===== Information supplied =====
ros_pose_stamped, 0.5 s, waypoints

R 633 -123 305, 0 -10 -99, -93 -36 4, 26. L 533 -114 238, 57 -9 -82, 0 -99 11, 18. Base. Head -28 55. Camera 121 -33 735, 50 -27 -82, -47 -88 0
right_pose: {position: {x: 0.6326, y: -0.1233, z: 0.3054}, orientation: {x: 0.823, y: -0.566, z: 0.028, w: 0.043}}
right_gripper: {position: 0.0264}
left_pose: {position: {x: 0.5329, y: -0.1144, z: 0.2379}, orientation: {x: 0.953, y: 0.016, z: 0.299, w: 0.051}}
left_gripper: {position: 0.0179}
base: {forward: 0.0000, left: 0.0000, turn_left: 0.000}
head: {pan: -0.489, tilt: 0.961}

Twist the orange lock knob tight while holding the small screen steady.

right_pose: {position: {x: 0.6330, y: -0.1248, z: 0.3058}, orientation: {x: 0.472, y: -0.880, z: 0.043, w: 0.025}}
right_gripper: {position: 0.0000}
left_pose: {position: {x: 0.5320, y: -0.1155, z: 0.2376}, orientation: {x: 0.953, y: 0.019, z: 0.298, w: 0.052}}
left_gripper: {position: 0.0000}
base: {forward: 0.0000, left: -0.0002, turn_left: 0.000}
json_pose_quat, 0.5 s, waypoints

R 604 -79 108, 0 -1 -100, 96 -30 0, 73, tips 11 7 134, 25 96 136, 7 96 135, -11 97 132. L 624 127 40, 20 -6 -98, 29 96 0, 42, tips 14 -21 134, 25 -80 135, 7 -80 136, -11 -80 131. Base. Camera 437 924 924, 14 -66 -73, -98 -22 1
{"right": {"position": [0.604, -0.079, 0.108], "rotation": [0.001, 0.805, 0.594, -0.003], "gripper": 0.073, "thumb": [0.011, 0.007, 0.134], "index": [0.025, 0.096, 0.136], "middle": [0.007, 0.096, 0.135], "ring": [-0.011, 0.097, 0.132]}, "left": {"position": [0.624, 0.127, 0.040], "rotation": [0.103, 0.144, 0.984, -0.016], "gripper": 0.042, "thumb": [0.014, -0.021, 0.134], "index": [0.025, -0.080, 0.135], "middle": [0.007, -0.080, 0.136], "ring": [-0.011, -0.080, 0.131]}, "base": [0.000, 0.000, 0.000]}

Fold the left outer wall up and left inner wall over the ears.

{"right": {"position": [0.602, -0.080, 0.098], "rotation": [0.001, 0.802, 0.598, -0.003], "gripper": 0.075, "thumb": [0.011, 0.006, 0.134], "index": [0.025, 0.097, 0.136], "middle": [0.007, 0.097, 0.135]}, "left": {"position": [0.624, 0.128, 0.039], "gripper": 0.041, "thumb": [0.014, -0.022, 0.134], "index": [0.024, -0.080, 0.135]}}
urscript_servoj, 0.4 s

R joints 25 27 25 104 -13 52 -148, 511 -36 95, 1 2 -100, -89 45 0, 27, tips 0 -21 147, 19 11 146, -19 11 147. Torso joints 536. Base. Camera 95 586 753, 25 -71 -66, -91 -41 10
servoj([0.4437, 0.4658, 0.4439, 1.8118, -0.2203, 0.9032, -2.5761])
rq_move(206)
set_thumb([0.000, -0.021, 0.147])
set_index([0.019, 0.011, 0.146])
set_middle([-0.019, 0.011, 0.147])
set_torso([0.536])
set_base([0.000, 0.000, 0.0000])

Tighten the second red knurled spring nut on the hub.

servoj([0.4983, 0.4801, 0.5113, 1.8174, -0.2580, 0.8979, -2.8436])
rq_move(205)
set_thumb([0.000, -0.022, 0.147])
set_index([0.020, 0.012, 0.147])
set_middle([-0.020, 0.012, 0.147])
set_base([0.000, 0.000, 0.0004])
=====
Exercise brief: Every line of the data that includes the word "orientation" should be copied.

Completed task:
right_pose: {position: {x: 0.6326, y: -0.1233, z: 0.3054}, orientation: {x: 0.823, y: -0.566, z: 0.028, w: 0.043}}
left_pose: {position: {x: 0.5329, y: -0.1144, z: 0.2379}, orientation: {x: 0.953, y: 0.016, z: 0.299, w: 0.051}}
right_pose: {position: {x: 0.6330, y: -0.1248, z: 0.3058}, orientation: {x: 0.472, y: -0.880, z: 0.043, w: 0.025}}
left_pose: {position: {x: 0.5320, y: -0.1155, z: 0.2376}, orientation: {x: 0.953, y: 0.019, z: 0.298, w: 0.052}}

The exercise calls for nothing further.